If an independent set of records (not included for model calibration) is
available, it can be used to re-evaluate the predictive performance of
selected models using independent_evaluation(). Partial ROC and
omission rates are calculated for these new records to measure model
performance, but extrapolation risks also are assessed for these points
using the MOP metric (exclusive to kuenm2). Results from this evaluation
can help further filter the selected models or inform the decision to
incorporate the independent records into the calibration dataset.
Fitted models can be projected to new environmental scenarios, including
larger geographic areas or different temporal conditions (e.g., past or
future climates). For single scenario projections, use
predict_selected(); for multiple scenarios, use project_selected().
Before projecting to complex future scenarios (e.g., multiple time
periods, emission pathways, or GCMs), users should first prepare and
organize data using functions in kuenm2 that facilitate the process
(e.g., organize_future_worldclim()).
When projecting to multiple scenarios, kuenm2 provides tools to quantify
and characterize differences using projection_changes(). This function
evaluates spatial changes and agreement levels among projections, aiding
the interpretation of temporal or scenario-based shifts in suitability.
To assess the consistency and reliability of model outputs, users can
explore projection variability (projection_variability()), which
accounts for differences arising from model replicates, parameter sets,
and climate models. With the MOP metric (projection_mop()) users can
evaluate extrapolation risks by identifying novel environmental
conditions in projection areas, offering a spatially explicit
representation of model uncertainty.
Users can check kuenm2 vignettes for a full explanation of the package
functionality. The vignettes can be checked online at the kuenm2
site under the menu Articles.
To build the vignettes when installing the package, if installing form
GitHub, make sure to use the argument build_vignettes = TRUE.
Check each of the vignettes with the code below:
# Guide to basic data cleaning before the ENM process
vignette("basic_data_cleaning")
# Guide to prepare data for the ENM process
vignette("prepare_data")
# Guide to train and evaluate candidate models, and select based on performance
vignette("model_calibration")
# Guide to explore selected models, variable importance, response curves
vignette("model_exploration")
# Guide to predict models in geographic space (single scenarios)
vignette("model_predictions")
# Guide to project models in geographic space (multiple scenarios)
vignette("model_projections")
# Guide to explore variability and uncertainty in projections (multiple scenarios)

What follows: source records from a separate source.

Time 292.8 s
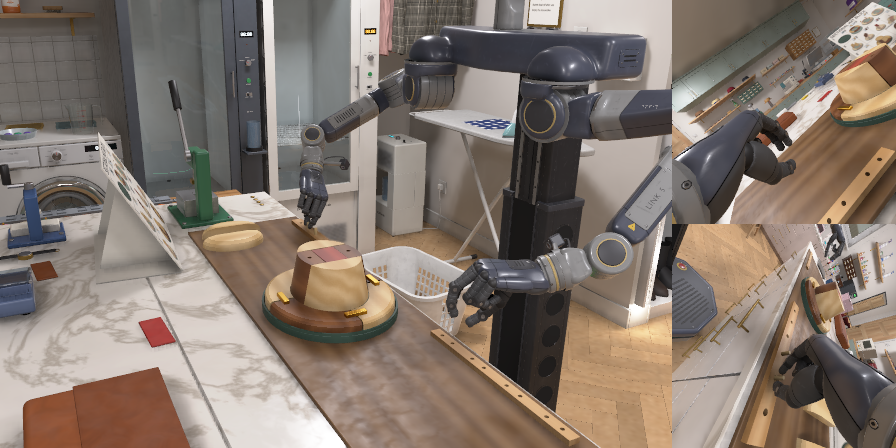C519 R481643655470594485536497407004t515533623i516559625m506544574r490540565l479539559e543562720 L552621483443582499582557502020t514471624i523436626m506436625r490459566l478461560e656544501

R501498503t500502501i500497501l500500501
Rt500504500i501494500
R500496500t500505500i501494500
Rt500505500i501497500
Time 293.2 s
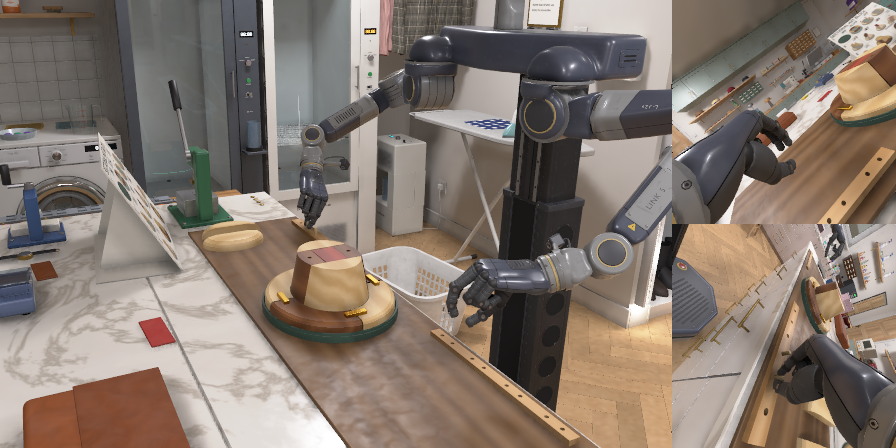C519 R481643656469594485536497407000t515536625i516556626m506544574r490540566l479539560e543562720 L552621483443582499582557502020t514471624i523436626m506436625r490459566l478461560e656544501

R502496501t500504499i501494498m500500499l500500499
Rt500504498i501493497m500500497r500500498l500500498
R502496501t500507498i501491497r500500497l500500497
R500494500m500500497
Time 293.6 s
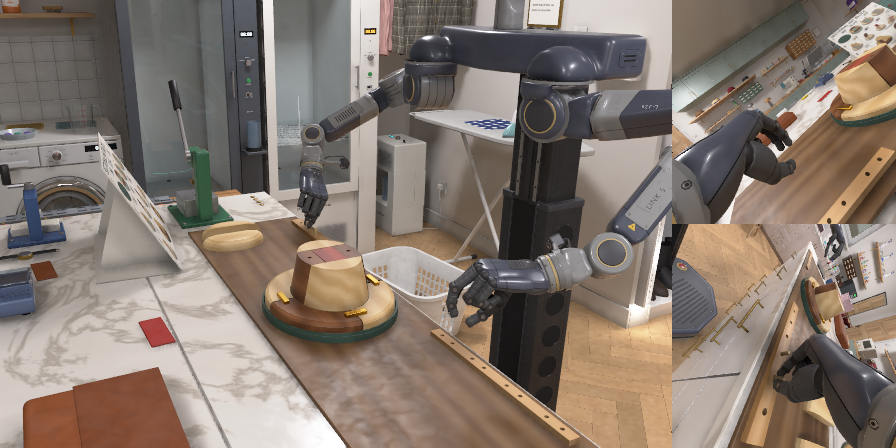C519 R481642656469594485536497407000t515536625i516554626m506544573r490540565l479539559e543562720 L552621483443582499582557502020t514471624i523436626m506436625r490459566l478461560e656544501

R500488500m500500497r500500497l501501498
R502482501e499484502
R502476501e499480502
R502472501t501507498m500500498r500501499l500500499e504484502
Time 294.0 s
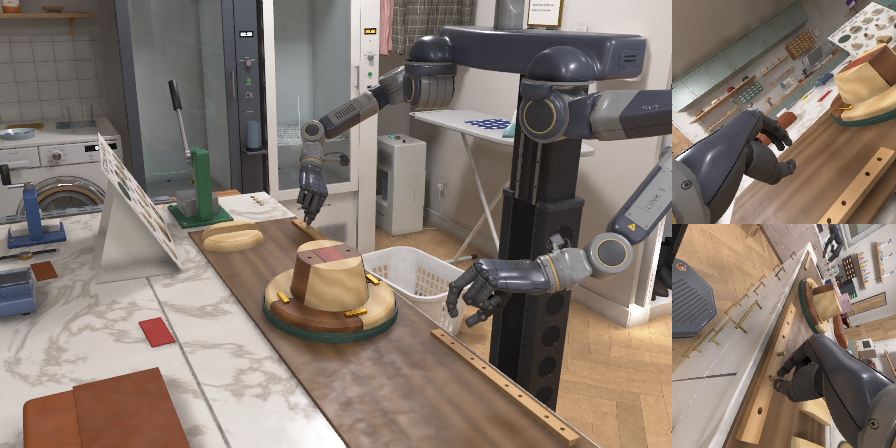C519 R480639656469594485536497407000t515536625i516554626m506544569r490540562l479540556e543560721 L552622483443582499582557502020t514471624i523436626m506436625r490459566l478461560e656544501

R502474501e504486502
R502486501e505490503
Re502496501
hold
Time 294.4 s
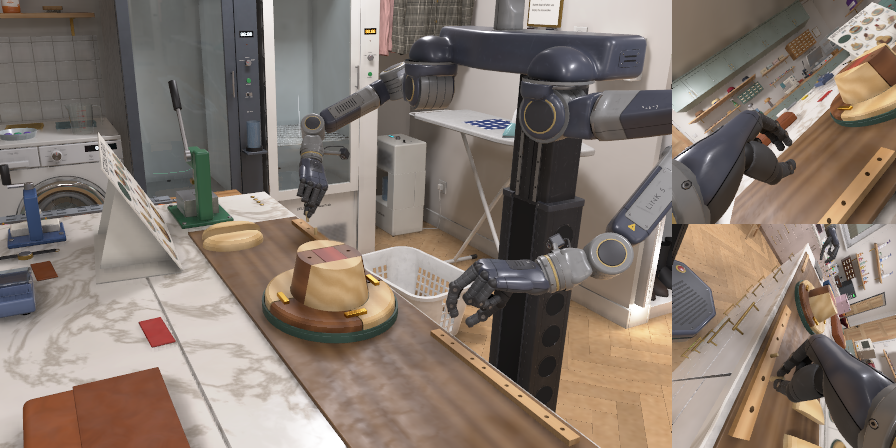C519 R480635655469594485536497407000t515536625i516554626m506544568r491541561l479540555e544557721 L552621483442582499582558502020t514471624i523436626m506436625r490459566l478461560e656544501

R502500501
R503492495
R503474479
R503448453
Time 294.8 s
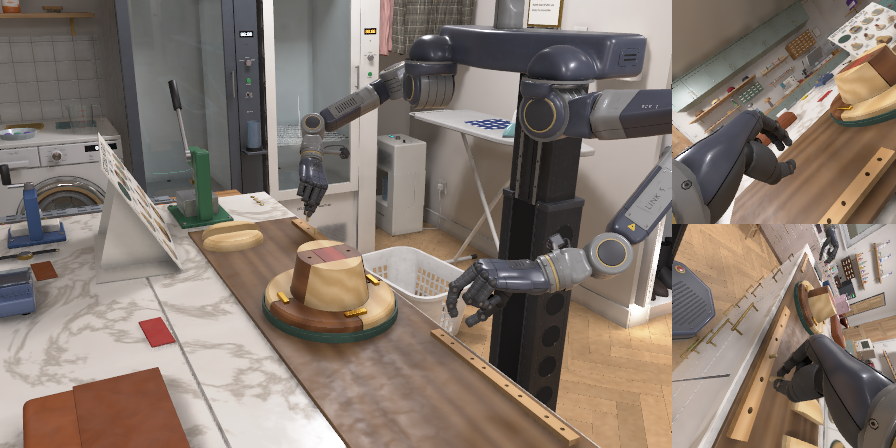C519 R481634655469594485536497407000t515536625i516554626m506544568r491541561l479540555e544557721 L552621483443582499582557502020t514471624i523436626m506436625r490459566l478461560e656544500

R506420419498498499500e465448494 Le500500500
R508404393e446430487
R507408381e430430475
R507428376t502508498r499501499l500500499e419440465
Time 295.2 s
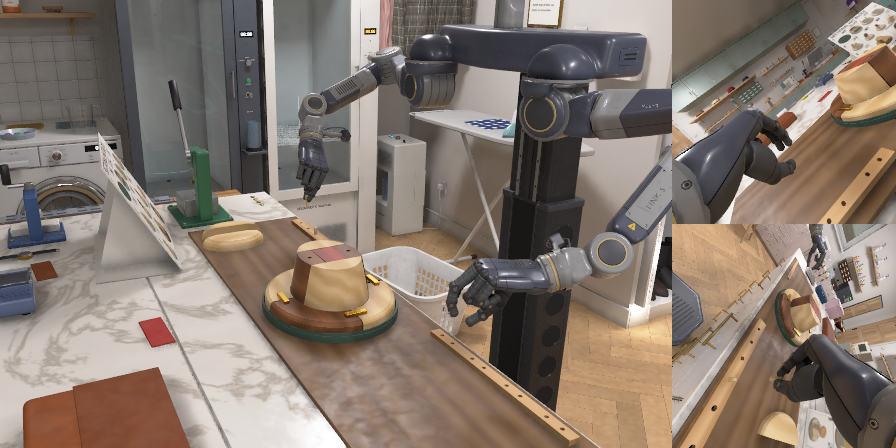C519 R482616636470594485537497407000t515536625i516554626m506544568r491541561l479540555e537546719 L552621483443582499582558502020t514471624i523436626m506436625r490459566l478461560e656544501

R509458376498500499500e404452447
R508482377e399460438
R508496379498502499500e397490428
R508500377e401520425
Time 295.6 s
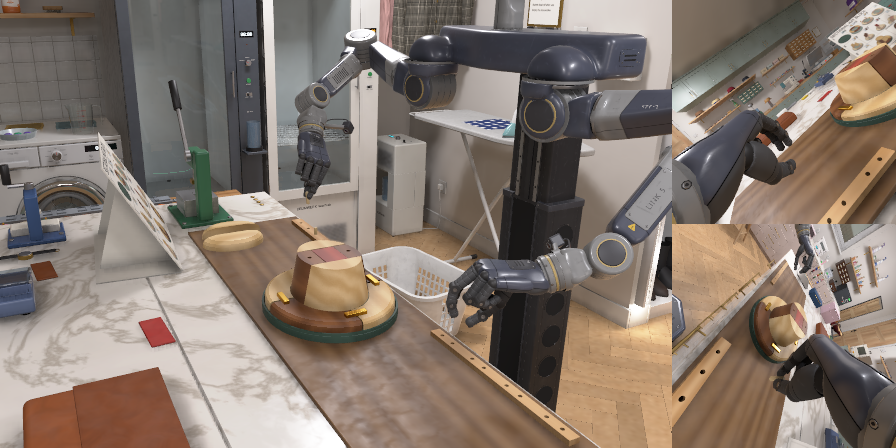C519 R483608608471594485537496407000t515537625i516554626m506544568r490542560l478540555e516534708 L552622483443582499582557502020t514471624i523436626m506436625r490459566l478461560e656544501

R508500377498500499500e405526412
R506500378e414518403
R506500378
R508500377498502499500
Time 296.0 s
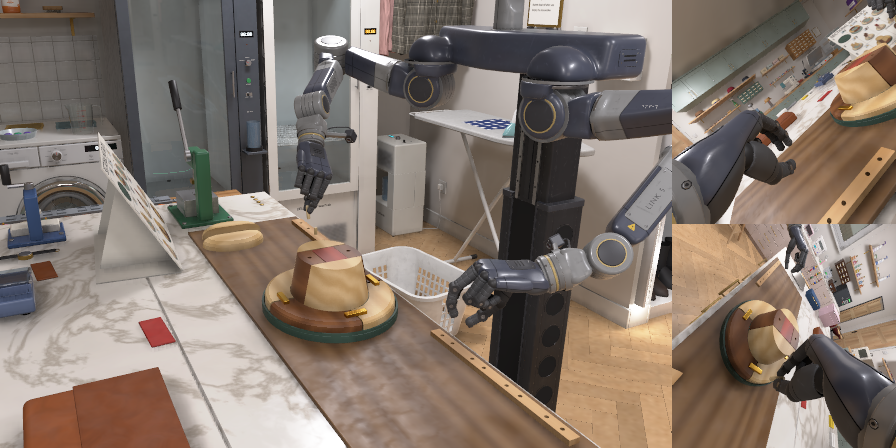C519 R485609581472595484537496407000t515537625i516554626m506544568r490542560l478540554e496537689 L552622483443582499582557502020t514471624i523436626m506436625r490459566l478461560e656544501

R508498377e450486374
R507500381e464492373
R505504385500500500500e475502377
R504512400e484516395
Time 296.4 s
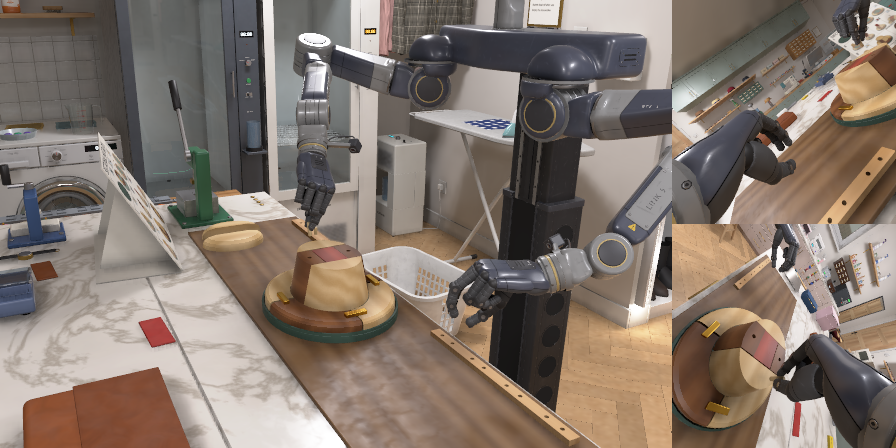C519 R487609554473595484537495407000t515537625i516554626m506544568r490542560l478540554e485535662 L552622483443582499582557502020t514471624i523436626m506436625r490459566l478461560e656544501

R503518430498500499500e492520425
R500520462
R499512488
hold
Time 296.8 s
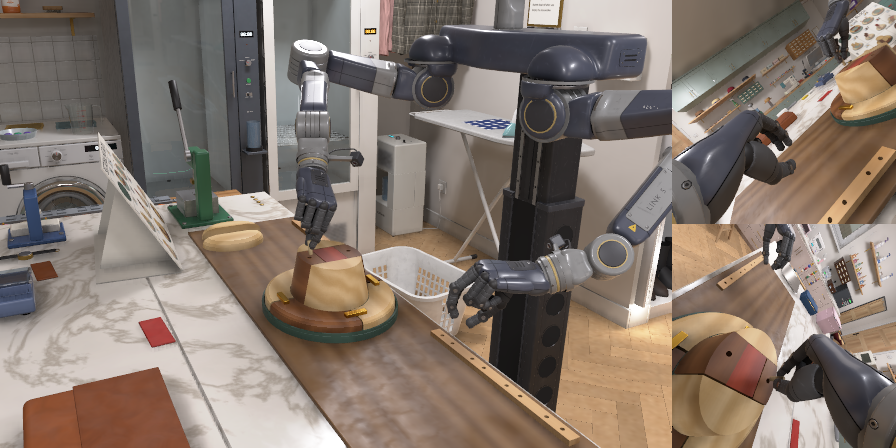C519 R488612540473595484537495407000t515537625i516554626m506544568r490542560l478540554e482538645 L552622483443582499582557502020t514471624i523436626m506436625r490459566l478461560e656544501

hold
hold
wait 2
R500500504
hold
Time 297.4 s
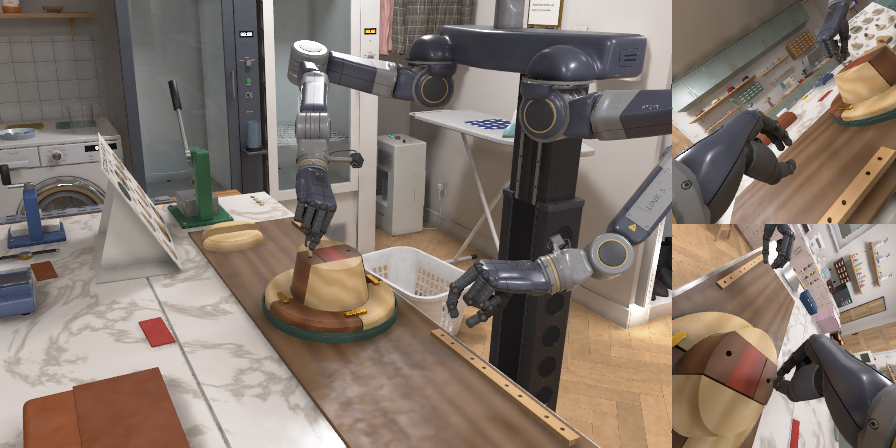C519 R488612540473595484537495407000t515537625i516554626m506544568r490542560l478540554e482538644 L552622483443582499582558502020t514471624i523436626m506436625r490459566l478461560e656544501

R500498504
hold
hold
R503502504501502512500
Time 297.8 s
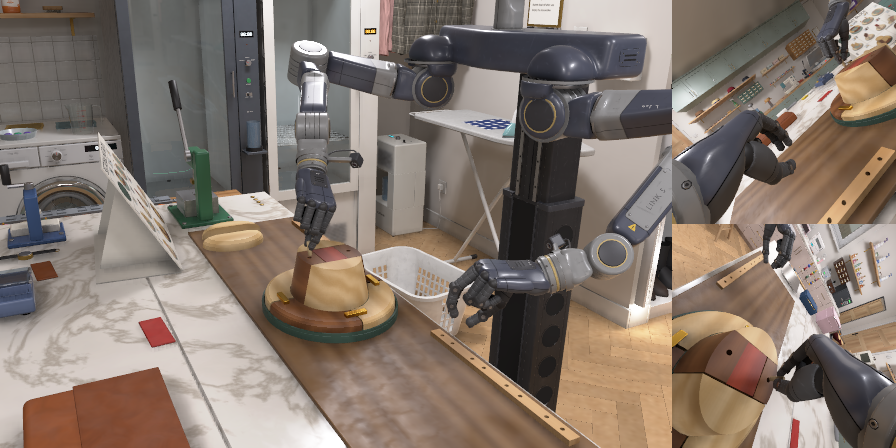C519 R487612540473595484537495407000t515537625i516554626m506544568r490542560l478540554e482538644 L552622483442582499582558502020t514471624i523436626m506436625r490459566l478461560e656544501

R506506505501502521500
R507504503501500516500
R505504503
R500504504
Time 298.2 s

vignette("variability_and_uncertainty")
# Guide to make projections to multiple scenarios with layers from CHELSA Climate
vignette("projections_chelsa")To maintain high standards of code quality and documentation, we have used AI LLM tools in our package. We used these tools for grammatical polishing and exploring technical implementation strategies for specialized functions. We manually checked and tested all code and documentation refined with these tools.
We welcome contributions to improve kuenm2! To maintain the integrity
and performance of the package, we follow a few core principles:
- Quality over Quantity: We prioritize well-thought-out, stable improvements over frequent, minor changes. Please ensure your code is well-documented and follows the existing style of the package.
- Minimal Dependencies: One of the goals of
kuenm2is to remain efficient. We prefer solutions that use base R or existing dependencies. Proposals that introduce new package dependencies will be strictly evaluated for their necessity. - AI-Assisted Code: If you use AI agents (like Copilot, ChatGPT, or
Claude) to generate code alternatives or improvements, please:
- Manually verify the logic and accuracy of the output.
- Demonstrate the benefit via a benchmark for speed or a clear explanation of how it fixes a bug/improves readability. Describe this in your Pull Request.
- Testing: New features should include examples, and tests should be performed to ensure they work as intended and do not break existing workflows.
If you have an idea for a major change, please open an Issue first to discuss it with the maintainers.